The 2021 Mini Cooper will offer a manual transmission again, after the 2020 model had to go without a stick shift due to problems certifying that powertrain. It had been hoped that the emissions issue would be straightened out in only a few months, but as it turned out, Mini had to go through the entire 2020 model year with its cars offering only two pedals. The 2020 Cooper and Cooper S models got a seven-speed dual-clutch automatic, while the John Cooper Works variants and the ALL4 versions of the Clubman and the Countryman got an eight-speed unit.

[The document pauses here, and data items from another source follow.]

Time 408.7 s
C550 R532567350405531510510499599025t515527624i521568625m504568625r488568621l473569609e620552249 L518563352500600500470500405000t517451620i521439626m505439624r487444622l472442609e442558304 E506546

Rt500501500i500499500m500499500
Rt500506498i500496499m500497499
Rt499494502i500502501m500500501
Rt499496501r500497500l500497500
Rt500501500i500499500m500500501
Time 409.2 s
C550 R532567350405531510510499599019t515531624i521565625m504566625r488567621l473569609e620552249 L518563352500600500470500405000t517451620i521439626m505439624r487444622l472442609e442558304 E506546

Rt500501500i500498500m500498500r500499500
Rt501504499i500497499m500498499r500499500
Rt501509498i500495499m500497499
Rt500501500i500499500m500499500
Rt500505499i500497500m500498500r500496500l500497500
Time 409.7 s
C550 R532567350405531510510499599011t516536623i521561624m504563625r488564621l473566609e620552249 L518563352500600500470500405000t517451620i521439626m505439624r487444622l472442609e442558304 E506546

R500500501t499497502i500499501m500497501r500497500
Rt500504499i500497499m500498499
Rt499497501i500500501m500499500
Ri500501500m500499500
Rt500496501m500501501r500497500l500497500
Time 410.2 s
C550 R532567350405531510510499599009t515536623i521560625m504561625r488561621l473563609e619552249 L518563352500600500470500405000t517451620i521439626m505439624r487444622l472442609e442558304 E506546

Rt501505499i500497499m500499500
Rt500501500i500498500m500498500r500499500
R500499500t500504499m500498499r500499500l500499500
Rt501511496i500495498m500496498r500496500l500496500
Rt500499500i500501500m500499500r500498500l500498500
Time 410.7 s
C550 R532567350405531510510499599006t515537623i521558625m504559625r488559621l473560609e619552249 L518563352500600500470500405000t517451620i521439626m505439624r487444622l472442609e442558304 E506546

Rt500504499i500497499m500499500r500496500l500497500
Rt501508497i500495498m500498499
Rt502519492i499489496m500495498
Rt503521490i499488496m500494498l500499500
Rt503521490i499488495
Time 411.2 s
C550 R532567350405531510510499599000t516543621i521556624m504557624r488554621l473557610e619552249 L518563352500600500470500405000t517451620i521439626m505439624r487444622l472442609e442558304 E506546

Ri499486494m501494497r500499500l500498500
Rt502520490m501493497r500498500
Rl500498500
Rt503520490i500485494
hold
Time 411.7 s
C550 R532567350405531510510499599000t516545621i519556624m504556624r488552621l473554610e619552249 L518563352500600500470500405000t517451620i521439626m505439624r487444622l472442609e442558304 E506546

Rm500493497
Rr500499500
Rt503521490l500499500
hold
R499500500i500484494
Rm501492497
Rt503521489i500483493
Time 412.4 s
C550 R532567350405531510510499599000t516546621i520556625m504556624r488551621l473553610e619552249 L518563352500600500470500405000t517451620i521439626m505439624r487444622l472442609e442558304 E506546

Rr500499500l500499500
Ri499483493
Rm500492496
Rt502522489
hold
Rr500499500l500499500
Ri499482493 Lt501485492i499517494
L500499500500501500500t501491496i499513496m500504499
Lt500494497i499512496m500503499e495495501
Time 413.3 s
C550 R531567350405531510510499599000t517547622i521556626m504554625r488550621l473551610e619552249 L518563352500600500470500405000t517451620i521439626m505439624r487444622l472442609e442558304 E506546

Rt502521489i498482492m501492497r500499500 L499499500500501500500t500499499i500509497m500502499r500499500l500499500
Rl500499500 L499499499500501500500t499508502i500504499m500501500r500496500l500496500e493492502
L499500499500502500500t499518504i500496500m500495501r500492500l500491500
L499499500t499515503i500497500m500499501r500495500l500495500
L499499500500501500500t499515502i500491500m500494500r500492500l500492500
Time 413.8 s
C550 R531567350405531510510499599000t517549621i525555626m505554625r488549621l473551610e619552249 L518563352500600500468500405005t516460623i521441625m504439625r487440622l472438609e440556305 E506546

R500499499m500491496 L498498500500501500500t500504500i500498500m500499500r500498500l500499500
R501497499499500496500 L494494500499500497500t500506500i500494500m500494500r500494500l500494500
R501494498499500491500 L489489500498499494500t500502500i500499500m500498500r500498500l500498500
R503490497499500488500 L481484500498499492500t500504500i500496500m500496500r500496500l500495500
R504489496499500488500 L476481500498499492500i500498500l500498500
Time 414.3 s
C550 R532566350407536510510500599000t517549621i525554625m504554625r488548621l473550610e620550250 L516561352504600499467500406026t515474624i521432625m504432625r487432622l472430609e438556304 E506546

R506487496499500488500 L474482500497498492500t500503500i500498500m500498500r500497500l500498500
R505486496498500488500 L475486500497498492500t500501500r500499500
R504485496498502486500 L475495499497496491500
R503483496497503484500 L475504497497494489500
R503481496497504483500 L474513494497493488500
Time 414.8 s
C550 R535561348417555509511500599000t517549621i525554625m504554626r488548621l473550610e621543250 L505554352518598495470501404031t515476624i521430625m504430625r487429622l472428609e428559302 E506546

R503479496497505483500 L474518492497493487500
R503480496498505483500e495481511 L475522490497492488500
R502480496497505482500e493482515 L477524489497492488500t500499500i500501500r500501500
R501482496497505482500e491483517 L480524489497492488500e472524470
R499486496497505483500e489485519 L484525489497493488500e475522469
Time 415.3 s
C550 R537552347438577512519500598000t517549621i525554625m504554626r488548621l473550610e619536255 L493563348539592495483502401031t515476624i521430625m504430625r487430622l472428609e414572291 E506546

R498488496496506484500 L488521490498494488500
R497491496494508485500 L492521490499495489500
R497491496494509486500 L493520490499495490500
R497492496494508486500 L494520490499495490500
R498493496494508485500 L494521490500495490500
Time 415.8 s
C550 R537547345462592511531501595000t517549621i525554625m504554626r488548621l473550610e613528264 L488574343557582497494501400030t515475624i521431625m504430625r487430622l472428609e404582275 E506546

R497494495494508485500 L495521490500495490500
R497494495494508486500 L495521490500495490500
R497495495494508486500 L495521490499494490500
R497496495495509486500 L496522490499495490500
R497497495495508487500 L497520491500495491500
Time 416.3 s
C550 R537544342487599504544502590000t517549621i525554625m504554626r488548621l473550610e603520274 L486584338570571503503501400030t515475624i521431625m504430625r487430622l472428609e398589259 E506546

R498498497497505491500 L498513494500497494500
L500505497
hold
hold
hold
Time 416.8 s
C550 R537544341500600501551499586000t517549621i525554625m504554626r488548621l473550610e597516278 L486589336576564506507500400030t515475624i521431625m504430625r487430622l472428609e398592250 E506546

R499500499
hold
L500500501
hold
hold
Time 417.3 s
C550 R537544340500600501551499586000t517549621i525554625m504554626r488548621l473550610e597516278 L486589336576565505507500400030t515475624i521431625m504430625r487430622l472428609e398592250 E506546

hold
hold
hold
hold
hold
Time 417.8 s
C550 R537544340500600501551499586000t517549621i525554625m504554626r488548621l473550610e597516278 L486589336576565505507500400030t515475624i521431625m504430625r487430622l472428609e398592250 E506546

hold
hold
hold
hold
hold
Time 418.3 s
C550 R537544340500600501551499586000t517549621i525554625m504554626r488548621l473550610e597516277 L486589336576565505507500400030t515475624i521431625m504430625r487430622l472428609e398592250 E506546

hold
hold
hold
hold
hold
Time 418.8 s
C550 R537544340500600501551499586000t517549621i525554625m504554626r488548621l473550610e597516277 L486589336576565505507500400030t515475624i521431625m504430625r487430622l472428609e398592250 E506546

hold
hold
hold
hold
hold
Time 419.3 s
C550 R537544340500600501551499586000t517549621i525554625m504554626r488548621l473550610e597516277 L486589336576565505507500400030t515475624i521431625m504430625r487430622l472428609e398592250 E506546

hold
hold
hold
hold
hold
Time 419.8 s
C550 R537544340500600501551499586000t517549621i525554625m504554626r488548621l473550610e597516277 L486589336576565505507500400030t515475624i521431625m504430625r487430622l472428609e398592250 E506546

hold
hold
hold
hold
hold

For 2021, the standard Mini Cooper with the 134-hp 1.5-liter turbo three-cylinder will offer a six-speed manual in the hardtop, four-door, and convertible body styles. The 2021 Mini Cooper S, with its 189-hp 2.0-liter turbo four, also will come standard with the six-speed stick in hardtop, four-door, and convertible form. The John Cooper Works hardtop, with its 228-hp 2.0L turbo, shares in the manual-transmission goodness, but the JCW convertible remains automatic-only, with the seven-speed DCT.

The 2021 301-hp John Cooper Works GP hardtop will be eight-speed automatic only.

For the 2021 Clubman and the Countryman, the picture is still murky. It's likely that the JCW Clubman and JCW Countryman, which also get the 301-hp engine, will continue to be offered only with the eight-speed automatic gearbox, although the less-powerful versions could get a stick shift again. Mini says, "Manual transmission offerings will be confirmed once 2021 model year information for these models is released later this spring."

Given the persona Mini has cultivated, this brand seems like one that should continue to offer stick shifts for as long as possible. Mini spokesman Andrew Cutler claims that the Mini hardtop generally has had the highest take rate for manuals in the U.S. market, with 45% buyers of the (2019-model) John Cooper Works version opting to row their own gears.